Jesus' Ascension

7th Sunday after Easter
Scripture: Acts 1:9-11

It is important that we have a firsthand account of Jesus’ ascension. We discover this in Acts 1:9-11. “After He said this, He was taken up before the very eyes of the disciples in a cloud that hid Him from the disciples.” Two men dressed in white stood beside them.

“Men of Galilee, why do you stand here looking into the sky?” they asked. “This same Jesus who has been taken up from you into Heaven will come back in the same way you have seen Him go into the heavens.”

There are two reasons for firsthand accounts of Jesus’ ascension.
  1. It was necessary that there should be an eyewitness.
  2. We know that for someone to be a credible witness in a court of law, he or she should be an eyewitness.
If Christianity were but a think-so-too, it would have died off many years ago.
  1. A real witness is not the witness with words, but with deeds. 
  2. One of the most suggestive facts is that in Greek the word for “witness” and the word for “martyr” come from the same word.
  3. An eyewitness must be loyal no matter what the outcome.
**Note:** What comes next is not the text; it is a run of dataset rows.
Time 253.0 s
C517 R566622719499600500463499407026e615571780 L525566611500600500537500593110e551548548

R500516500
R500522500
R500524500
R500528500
Thus the disciples did become martyrs.
Jesus spent 40 days after His resurrection from the dead as an eyewitness to the power of God to win the victory over sin and death. Thus, it is absolutely correct to say that we do not regard Heaven as just someplace beyond the sky.  A place of Heaven is a place of blessedness where we will one day and forever be inseparable from God.
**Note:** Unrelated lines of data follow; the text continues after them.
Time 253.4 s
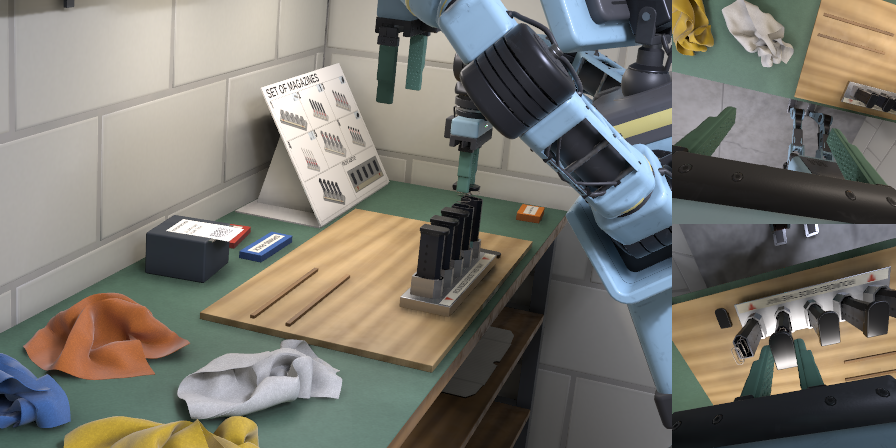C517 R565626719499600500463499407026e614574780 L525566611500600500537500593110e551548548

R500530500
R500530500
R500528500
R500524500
If Jesus was to give His followers irreversible proof that He was going to His Heavenly glory, wherein one day His faithful followers will go to be with Him, one day His followers would go with Him.

But we don’t need to worry about when the second coming will transpire.  But it will happen. But it is foolish and useless for us to speculate on how it will happen, for Jesus told us His Father in Heaven has fixed the time and date, and not even Jesus knows the hour or the day.
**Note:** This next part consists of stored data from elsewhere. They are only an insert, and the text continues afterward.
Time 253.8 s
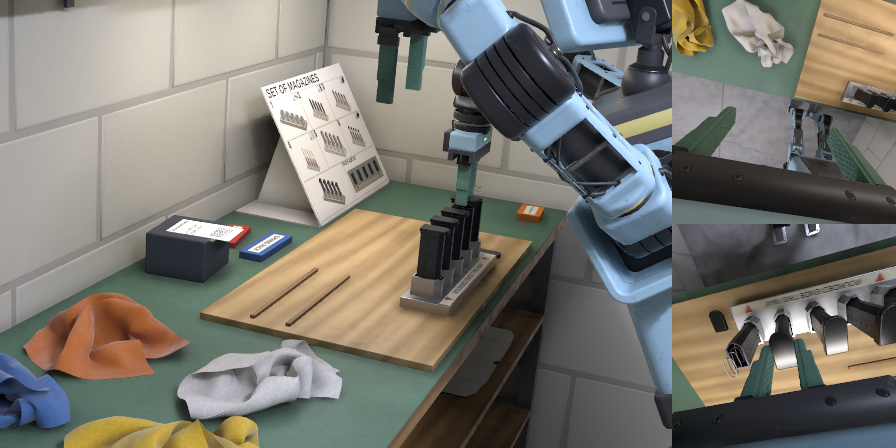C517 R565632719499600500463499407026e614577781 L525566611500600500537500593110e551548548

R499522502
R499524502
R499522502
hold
Jesus’ second coming means that Christianity is not stationary. Rather, it’s going somewhere. God the Father has a plan for each one of us, so history is not a haphazardous conglomeration of events. It also is going somewhere.

God so loved His creation and mankind that when mankind stumbled and fell from grace and glory He sent His beloved Son Jesus, the Christ, to redeem us. Even when mankind murdered Him, God did not forsake His creature, man, but once again gave mankind another chance for the blessed eternal life.

We need to realize, with all that’s going on in our world today, that God is still in control. While Satan seems to be in control at this moment, when the final battle between Satan and God happens, God and His creature man win the battle.

In the meantime, we must forge ahead as the battle rages on, offering our small bits of spiritual energy toward the final goal, aiding the winning of the battle along with and for God. Let us pray!